Hike sentence

Briton’s death sentence will ‘invigorate’ Russia’s fellow fighters, friend says

The friend of a British soldier captured by Russian forces while fighting for Ukraine says his death sentence will “invigorate” those still resisting Russian advances.

Aiden Aslin, 28, was found guilty of taking steps towards a violent power grab in a court in the self-declared Donetsk People’s Republic. Another Briton, Shaun Pinner, 48, and Moroccan national Saaudun Brahim, were also convicted alongside Mr Aslin after the three were accused of being “mercenaries” fighting with Ukrainian troops. Russian state media RIA Novosti reported that the three men faced a firing squad.

Brennan Phillips, a former US soldier who met Mr Aslin in Syria and worked alongside him in Ukraine, said the judgment was a “provocation”. Speaking to BBC Newsnight, Mr Phillips said: ‘I think it will invigorate people more than anything. Whatever effect they thought they had in this provocation, I don’t think it’s going to be well received. And they did it as a provocation.

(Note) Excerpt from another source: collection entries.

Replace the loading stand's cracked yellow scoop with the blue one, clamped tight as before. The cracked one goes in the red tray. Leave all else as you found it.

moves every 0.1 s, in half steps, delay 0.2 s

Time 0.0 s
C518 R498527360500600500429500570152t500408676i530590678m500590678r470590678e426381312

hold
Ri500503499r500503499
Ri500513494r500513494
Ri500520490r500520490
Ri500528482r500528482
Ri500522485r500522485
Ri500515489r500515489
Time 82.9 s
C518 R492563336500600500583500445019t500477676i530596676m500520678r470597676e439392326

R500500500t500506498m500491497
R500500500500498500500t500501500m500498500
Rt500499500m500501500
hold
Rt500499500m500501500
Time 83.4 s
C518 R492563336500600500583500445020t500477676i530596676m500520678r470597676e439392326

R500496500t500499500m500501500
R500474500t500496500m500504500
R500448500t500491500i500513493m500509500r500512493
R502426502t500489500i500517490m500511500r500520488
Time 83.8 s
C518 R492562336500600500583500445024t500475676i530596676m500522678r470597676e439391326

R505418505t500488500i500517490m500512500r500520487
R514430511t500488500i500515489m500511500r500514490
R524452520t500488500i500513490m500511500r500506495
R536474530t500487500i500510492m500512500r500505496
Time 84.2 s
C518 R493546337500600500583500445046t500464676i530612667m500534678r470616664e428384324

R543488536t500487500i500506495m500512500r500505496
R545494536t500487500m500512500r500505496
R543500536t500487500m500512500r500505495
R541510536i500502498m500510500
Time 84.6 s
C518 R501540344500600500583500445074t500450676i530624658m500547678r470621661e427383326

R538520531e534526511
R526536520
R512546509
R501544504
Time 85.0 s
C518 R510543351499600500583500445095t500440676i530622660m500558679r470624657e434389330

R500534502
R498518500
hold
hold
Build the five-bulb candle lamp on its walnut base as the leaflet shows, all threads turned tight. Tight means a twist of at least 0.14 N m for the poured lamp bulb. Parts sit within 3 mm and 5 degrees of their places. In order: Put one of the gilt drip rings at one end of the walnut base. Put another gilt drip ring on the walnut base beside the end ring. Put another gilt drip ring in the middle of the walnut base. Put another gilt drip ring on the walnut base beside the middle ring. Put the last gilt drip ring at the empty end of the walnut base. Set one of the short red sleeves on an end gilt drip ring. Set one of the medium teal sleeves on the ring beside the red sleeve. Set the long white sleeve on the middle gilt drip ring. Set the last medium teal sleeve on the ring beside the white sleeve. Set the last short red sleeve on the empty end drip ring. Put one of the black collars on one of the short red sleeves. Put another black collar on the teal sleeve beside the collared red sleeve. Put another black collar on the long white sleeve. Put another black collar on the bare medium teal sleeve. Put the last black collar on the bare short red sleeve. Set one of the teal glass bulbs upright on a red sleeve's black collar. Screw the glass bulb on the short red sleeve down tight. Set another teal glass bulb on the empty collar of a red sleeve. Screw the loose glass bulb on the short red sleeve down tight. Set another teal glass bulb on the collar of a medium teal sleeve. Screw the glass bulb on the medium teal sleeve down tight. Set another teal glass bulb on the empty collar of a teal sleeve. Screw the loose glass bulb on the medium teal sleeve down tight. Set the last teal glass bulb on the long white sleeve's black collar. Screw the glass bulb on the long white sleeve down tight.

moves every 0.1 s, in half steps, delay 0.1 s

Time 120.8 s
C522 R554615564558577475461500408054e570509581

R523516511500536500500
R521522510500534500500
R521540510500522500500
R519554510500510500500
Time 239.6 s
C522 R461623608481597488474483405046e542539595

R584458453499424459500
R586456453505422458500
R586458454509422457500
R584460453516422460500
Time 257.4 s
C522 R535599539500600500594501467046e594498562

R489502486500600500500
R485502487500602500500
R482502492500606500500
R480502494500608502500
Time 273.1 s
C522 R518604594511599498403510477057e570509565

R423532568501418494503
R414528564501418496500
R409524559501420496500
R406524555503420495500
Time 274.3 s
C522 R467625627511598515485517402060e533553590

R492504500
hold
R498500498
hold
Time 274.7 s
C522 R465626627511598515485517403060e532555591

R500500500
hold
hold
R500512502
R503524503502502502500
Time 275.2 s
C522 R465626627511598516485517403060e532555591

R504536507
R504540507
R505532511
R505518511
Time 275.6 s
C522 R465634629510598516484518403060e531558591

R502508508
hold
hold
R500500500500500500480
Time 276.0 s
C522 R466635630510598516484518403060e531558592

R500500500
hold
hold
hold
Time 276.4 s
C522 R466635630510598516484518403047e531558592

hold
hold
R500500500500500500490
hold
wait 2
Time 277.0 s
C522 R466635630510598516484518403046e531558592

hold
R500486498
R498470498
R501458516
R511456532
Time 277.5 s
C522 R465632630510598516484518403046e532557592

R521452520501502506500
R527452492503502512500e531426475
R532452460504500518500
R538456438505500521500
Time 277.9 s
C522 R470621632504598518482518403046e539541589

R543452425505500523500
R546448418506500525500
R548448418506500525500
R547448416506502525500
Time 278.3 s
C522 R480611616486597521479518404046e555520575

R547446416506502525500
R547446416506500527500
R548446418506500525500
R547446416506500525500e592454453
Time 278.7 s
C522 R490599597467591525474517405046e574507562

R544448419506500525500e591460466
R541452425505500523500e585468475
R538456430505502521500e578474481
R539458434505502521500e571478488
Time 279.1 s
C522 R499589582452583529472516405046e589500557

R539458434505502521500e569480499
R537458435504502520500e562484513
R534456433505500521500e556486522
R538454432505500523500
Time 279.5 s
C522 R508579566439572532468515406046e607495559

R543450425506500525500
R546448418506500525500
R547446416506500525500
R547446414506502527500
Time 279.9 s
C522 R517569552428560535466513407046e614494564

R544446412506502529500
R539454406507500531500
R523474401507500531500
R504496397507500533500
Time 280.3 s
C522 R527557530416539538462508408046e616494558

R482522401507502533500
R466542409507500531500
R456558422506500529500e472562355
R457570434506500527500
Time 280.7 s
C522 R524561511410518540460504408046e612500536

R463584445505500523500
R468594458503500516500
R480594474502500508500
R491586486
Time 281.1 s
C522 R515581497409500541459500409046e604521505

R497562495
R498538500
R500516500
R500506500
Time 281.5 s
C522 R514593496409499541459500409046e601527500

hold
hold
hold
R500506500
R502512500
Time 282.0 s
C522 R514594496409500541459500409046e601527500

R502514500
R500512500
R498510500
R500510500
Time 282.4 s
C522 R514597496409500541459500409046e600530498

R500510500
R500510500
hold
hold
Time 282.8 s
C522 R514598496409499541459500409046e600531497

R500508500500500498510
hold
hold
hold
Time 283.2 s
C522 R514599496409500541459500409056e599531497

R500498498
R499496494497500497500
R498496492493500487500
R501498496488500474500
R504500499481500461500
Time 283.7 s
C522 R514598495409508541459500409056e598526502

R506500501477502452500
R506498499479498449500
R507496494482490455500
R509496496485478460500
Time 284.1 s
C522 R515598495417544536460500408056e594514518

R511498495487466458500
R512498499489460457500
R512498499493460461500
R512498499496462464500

Mr Phillips, from Tennessee, added that “many people expected ‘Russia to choose’ the most provocative stance it can take” – namely the death penalty.

“I don’t believe Sean or Aiden will face the death penalty or anything like that,” he said. “I believe their captivity under the Russians will be extended a bit, but I wholeheartedly believe and am very confident that they will be released safely to their families.”

The British government insisted that the sentences had no legitimacy and that the two men should be treated as prisoners of war. Russian news agency Interfax said the men could appeal their convictions.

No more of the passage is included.